During this time, an adolescent boy's face, shoulders and back become oilier, which often causes acne. Boys also should wash their hair more often in order to avoid certain diseases and conditions.
Because a boy's sweat glands become more active and produce sweat that smells different from children's body sweat, this can create body odor, so in order to reduce this smell, they should bathe daily and use a deodorant.
Ahmed notes, “Once they develop a coarse or harder voice, many boys feel ashamed and begin avoiding contact with others in society, not realizing that the voice gets deeper in puberty, which sometimes is known as the voice 'breaking' due to the ups and downs in its tone. However, nothing really breaks – it's just called this because the voice box [the larynx] gets bigger.”
Although it's a normal process of the male body, one of the most common issues adolescent boys are ashamed to talk about is nocturnal emissions or “wet dreams,” which are an ejaculation of semen – not urine – that dampens the sheets or clothing. They are perfectly normal and cannot be controlled or stopped. Girls actually undergo a similar process, but not as much as boys.

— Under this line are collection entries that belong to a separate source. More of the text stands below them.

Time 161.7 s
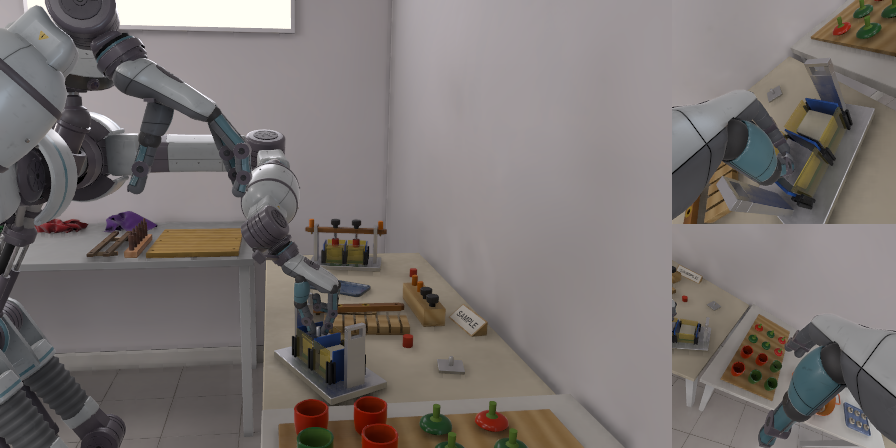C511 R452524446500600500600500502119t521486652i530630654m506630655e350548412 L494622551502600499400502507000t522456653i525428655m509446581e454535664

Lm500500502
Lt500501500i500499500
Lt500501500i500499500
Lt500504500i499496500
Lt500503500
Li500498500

Ahmed explains that, “Another embarrassing situation that most boys experience is erections that sometimes occur when they're nervous, excited or simply for no reason at all, and these can make them embarrassed. Other people usually don't notice them as much you do and they go away within minutes.”

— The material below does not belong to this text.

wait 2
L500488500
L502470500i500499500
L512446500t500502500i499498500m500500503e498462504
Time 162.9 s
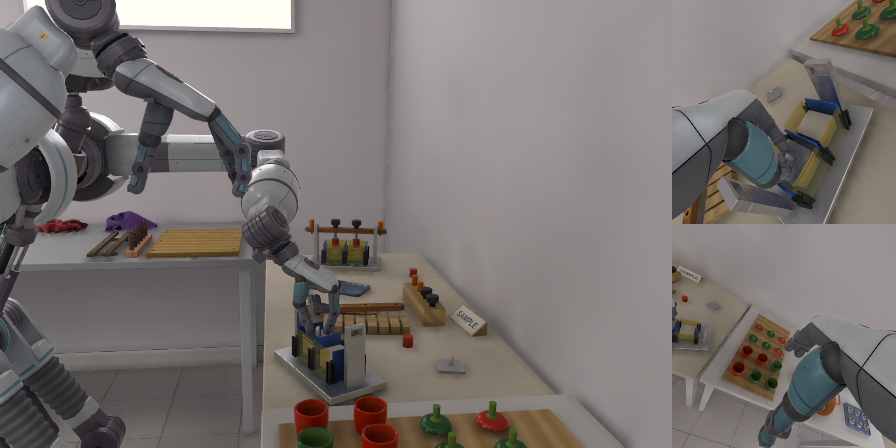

She adds, “A second experience is that some adolescent boys' breasts may grow slightly or feel tender. This also is normal and a reaction to hormones in the body. It will go away.”
STDs and reproductive health issues
Adolescents represent 11 percent of the Arab region's population. They also are one of the social groups most susceptible to armed conflicts, sexually transmitted diseases and HIV/AIDS, gender and age discrimination.
According to research on young Arabs published by the American University in Beirut, taboos regarding discussing sexuality remain a key constraint, while data on unwanted pregnancies and abortions, violence against women and STDs/HIV/AIDS are limited.
Such cultural taboos limit youths' access to sexual and reproductive services and information.
The high social and religious value placed on virginity means that unmarried young women risk judgmental attitudes and stigmatization by health workers if they attempt to obtain contraception.
The 2006 research concluded that sensitivity surrounding youths' sexual and reproductive health has limited the knowledge base, particularly regarding their perspectives and needs, which could help to inform legislation, policies and programs.
Appropriate sex education could be strengthened by working with both parents and teachers. Special attention is needed in designing programs to reach the most vulnerable youths. Above all, government commitment is required to translate small-scale models within the region into national programs that improve the welfare of all young people.
Since the 1994 international population and development conference in Cairo, governments have pledged to improve adolescents' sexual and reproductive health by providing integrated health services, including contraception for sexually active adolescents and health education.
Most world regions still fall well short of these recommendations, especially regarding unmarried youths, but those in Arab countries are particularly underserved.
The Second Arab Women's Development Report published in 2003 and entitled, “Arab Adolescent Girls: Reality and Prospects,” confirms this conclusion, illustrating the situations of female adolescents in seven Arab nations (Algeria, Bahrain, Egypt, Lebanon, Morocco, Tunisia and Yemen).
The report maintained that the current circumstances surrounding Arab female adolescents generally aren't conducive to building their futures as autonomous individuals. Additionally, it found a serious lack of preventive health care and information about reproductive and sexual health in the countries studied.